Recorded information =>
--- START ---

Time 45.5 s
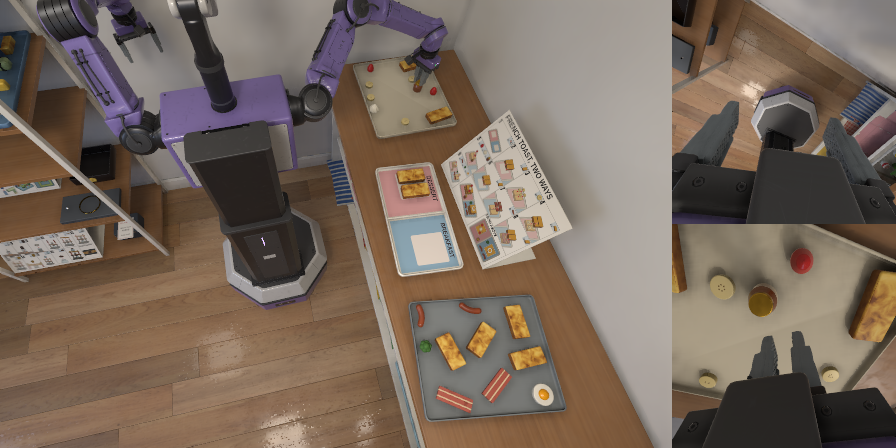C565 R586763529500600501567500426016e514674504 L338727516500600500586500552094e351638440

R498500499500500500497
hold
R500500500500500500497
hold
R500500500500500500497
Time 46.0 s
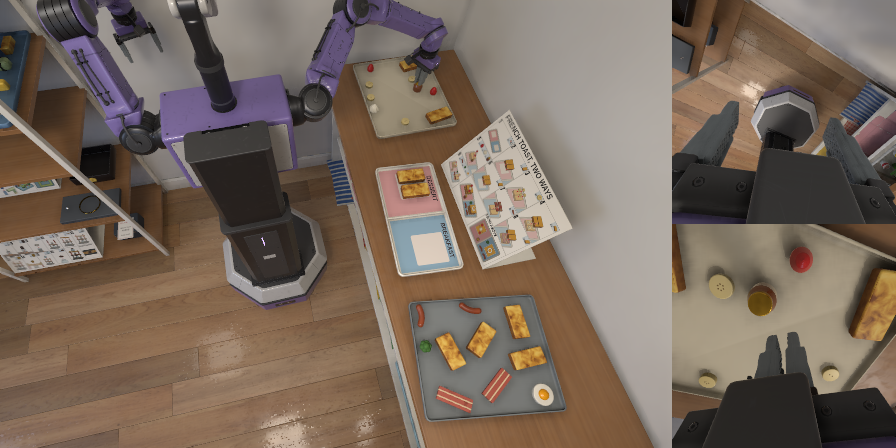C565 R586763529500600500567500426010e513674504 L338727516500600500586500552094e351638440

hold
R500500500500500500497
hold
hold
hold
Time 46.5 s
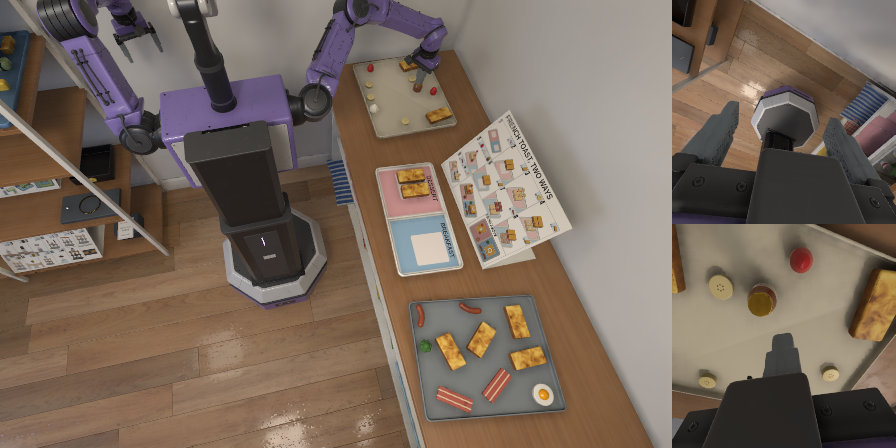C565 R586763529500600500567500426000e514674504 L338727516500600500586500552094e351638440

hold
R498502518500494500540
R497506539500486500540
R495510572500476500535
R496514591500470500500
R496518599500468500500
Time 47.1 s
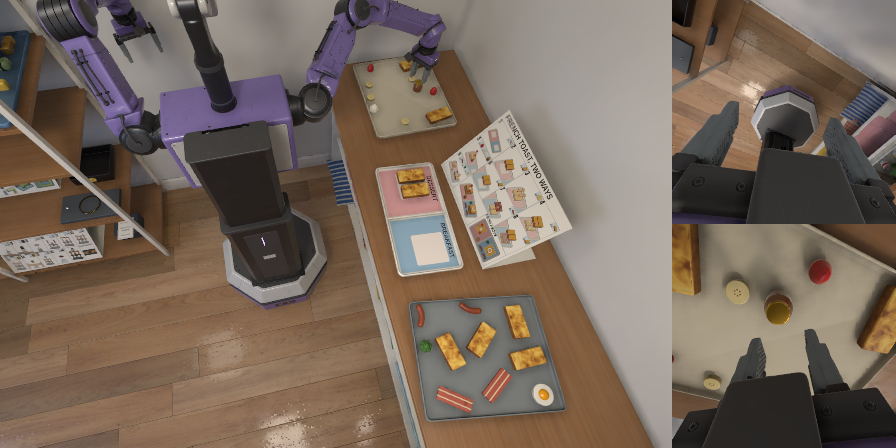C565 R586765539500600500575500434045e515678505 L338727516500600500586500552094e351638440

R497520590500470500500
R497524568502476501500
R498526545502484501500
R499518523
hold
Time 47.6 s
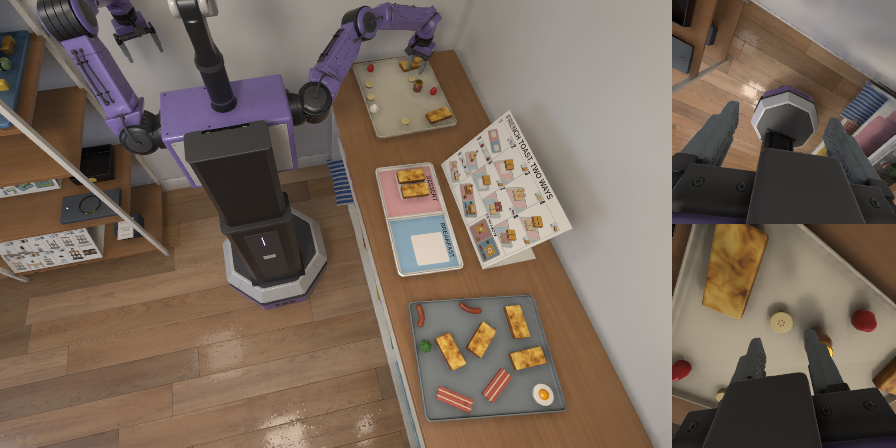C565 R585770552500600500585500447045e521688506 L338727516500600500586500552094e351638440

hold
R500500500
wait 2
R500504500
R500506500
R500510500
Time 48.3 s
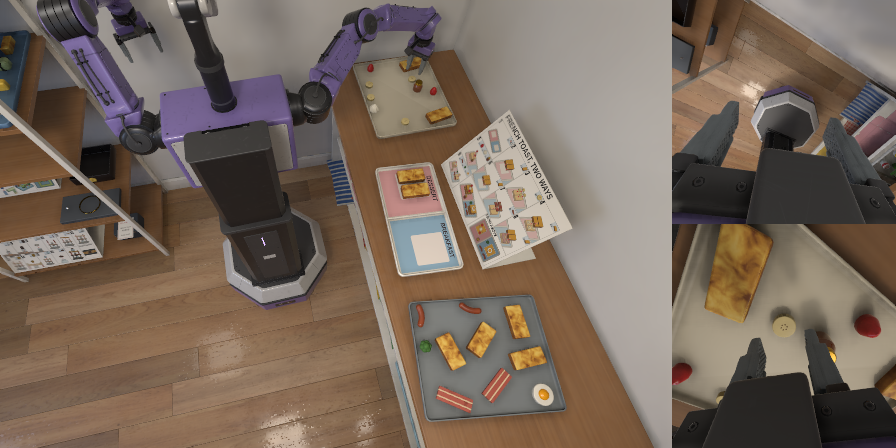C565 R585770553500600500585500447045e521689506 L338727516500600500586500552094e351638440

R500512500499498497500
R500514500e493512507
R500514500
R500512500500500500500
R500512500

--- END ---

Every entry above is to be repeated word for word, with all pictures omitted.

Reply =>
Time 45.5 s
C565 R586763529500600501567500426016e514674504 L338727516500600500586500552094e351638440

R498500499500500500497
hold
R500500500500500500497
hold
R500500500500500500497
Time 46.0 s
C565 R586763529500600500567500426010e513674504 L338727516500600500586500552094e351638440

hold
R500500500500500500497
hold
hold
hold
Time 46.5 s
C565 R586763529500600500567500426000e514674504 L338727516500600500586500552094e351638440

hold
R498502518500494500540
R497506539500486500540
R495510572500476500535
R496514591500470500500
R496518599500468500500
Time 47.1 s
C565 R586765539500600500575500434045e515678505 L338727516500600500586500552094e351638440

R497520590500470500500
R497524568502476501500
R498526545502484501500
R499518523
hold
Time 47.6 s
C565 R585770552500600500585500447045e521688506 L338727516500600500586500552094e351638440

hold
R500500500
wait 2
R500504500
R500506500
R500510500
Time 48.3 s
C565 R585770553500600500585500447045e521689506 L338727516500600500586500552094e351638440

R500512500499498497500
R500514500e493512507
R500514500
R500512500500500500500
R500512500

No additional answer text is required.